Rédigé le 4 Juin 2024 à 09:35 | 0 commentaire(s) modifié le 5 Juin 2024 - 13:21

Massamba Ndakhté Gaye
Ndakhté M. GAYE est un journaliste d'investigation engagé dans le suivi citoyen des obligations... En savoir plus sur cet auteur

(Equonet Energies-Dakar) – De très nombreuses compagnies pétrolière, gazière et minière cachent des données obligatoires d'identification des bénéficiaires effectifs en toute impunité.


Equonet Energies  (EqE) perce le mystère. Après deux tentatives infructueuses d’accéder au Registre public des bénéficiaires effectifs (RBE) dont l’accès est verrouillé pour le public, ce média d’investigation est parvenu à trouver au moins un extrait de ce document après plus de 25 semaines de recherche.

La revue en profondeur de cet extrait nous a permis de comprendre maintenant pourquoi l’accès au RBE est limité aux seuls agents de l’administration publique. S’il en est ainsi, c’est parce qu’il s’y trouve de nombreuses données obligatoires d’identification des bénéficiaires effectifs (BE) soustraites au regard du public et de l’opacité dans certaines déclarations, notamment sur les nationalités.

En effet, la revue de l’extrait du RBE à la date du 08-12-2023 fait constater l’existence de nombreuses informations obligatoires tenues secrètes. Il en est ainsi des données sur le degré de participation, la date d’acquisition de la propriété, le pays de résidence, les prénoms et noms complets, le numéro d’identification nationale et les adresses du domicile et résidence des bénéficiaires effectifs qui constituent autant d’éléments d’information non renseignées dans cet extrait.

Et c’est l’absence d’information sur le niveau de participation du propriétaire légal et effectif de l’entreprise déclarante qui est l’obligation la plus apparente au parcours du RBE.

En effet, plus d’une centaine d’entreprises sur deux cent quatre-vingt-quatre (284) détenteurs de titres minier et pétrolier, toutes nationalités confondues, ont soustrait à la vue du public les données sur le degré de participation de leur (s) propriétaire (s) effectif (s).

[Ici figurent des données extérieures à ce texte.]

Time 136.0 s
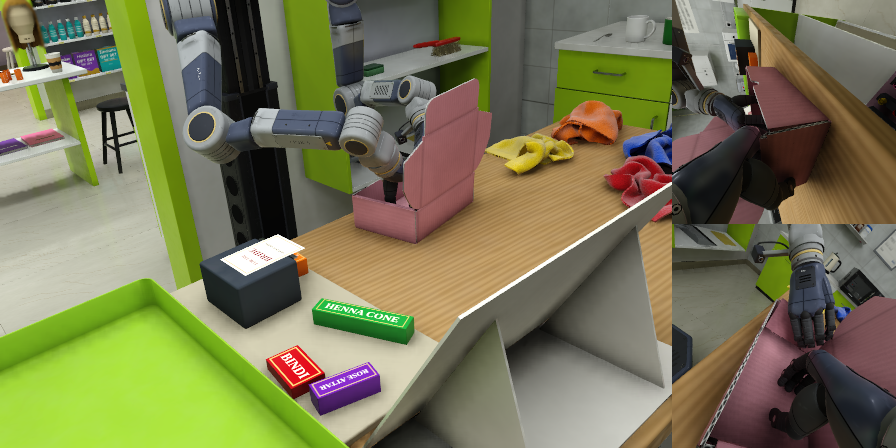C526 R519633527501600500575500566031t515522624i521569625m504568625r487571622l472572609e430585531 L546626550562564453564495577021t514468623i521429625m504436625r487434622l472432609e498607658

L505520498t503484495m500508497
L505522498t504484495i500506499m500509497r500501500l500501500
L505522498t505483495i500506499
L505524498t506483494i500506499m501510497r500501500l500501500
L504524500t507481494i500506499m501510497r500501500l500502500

A titre illustratif, l’on peut citer les cas de quelques compagnies du secteur extractif sénégalais comme Woodside Energy Sénégal BV. Cette entreprise a été déclarée le 30/06/2022 et enregistrée sous le N° Rccm : SN.DKR.2014.E.4113.

Andreas Philip Demetriou née le 29/01/1970, Louise Hornby née le 19/06/1983, Shaun Martin Gregory née le 23/11/1970 et Jennifer Alice Elisabeth Huvers DE Vries née le 27/07/1971 sont les personnes identifiées comme étant les propriétaires réels.

Ceux-ci ont des nationalités différentes. Les deux premiers sont du Royaume-Uni, le troisième est de l’Australie et le quatrième des Pays-Bas. Mais aucune information sur leur niveau de participation n’a été mentionnée sur l’extrait RBE.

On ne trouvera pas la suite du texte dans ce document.